Re: Kobietki badajcie piersi
Witaj:)
Musisz byc dobrej mysli! ZDROWKA ZYCZE i daj znac…
Pzdr
Mateuszek 19.04.2005 i
Re: Kobietki badajcie piersi
Ja mam całe szczęście gina, który bada mi piersi przy każdej wizycie, sama nie bardzo umiem, a raczej nie wiem czego szukać…
Trzymam kciuki, mam nadzieje, że wszystko będzie ok.
Ola 17.04.04
Re: Kobietki badajcie piersi
Ja robię co pół roku, tak samo jak o piersi dba o to mój gin 🙂
Ola 17.04.04
Re: Kobietki badajcie piersi
To masz dobrego gin ja miałam takiego co oczywiście wiedział jaki mam problem a babał mnie tylko wtedy jak się upomniałam. Cytologie robił mi regularnie, ale o piersiach to zapominał. Na szczęście teraz mam dobrego.Ja cytologie robie raz na rok. Podobno jak sie nic nie dzieje to raz na rok wystarczy.

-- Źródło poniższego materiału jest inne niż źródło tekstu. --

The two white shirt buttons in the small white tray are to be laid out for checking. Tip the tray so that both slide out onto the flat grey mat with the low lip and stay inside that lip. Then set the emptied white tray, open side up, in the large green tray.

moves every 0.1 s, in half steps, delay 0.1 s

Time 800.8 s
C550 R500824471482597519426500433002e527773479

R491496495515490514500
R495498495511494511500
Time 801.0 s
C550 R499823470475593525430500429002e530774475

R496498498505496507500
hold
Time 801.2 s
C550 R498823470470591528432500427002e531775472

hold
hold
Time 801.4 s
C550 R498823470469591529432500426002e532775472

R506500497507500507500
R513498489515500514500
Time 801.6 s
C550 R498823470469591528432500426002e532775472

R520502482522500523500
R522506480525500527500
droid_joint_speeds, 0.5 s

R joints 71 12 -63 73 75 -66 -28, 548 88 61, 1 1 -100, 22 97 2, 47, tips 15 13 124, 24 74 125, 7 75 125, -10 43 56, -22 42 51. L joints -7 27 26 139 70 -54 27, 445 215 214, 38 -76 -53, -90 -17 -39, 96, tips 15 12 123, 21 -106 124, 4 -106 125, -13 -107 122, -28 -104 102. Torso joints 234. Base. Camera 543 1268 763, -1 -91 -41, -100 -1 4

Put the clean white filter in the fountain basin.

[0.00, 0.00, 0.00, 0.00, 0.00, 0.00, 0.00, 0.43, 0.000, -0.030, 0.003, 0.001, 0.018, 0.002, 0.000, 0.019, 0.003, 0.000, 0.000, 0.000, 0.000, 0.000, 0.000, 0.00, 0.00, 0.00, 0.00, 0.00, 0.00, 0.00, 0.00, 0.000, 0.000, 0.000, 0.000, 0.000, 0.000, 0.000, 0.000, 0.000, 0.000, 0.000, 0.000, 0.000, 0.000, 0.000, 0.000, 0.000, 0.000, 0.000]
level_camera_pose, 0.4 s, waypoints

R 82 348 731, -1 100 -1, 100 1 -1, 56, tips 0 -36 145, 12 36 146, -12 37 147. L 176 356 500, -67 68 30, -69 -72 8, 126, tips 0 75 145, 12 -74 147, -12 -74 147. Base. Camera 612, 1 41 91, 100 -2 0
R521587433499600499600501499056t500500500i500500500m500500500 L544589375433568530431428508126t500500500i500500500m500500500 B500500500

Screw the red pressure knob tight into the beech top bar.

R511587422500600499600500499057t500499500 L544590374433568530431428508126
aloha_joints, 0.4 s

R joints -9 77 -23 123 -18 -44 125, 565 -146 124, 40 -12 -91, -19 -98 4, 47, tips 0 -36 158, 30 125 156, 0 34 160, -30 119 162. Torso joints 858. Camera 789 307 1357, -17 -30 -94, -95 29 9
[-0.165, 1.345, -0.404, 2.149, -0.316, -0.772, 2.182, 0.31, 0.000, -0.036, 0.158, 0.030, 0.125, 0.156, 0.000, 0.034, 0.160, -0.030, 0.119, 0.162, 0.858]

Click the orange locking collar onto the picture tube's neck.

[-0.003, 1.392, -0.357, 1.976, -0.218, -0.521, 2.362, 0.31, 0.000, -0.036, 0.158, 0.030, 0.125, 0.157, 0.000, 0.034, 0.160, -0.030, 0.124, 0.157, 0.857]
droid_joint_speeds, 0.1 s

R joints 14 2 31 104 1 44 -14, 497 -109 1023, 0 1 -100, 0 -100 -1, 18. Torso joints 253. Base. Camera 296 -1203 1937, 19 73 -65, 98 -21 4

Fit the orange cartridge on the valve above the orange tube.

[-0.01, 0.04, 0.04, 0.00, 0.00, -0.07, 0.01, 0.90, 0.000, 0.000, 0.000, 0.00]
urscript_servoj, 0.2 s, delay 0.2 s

Kama i mały Ktoś -31 październik
Re: Kobietki badajcie piersi
Ja cytologie robie co 2 lata.A nadżerke miałam wypalaną 9 lat temu
Re: Kobietki badajcie piersi
No i mam wyniki. W gruncie rzeczy nic nie wyszło, ale muszę skonsultować się z moim lekarzem, co dalej. Czy żle była pobrana biopsja i na nowo trzeba pobrać. Czy tylko będę narazie pod obserwacją.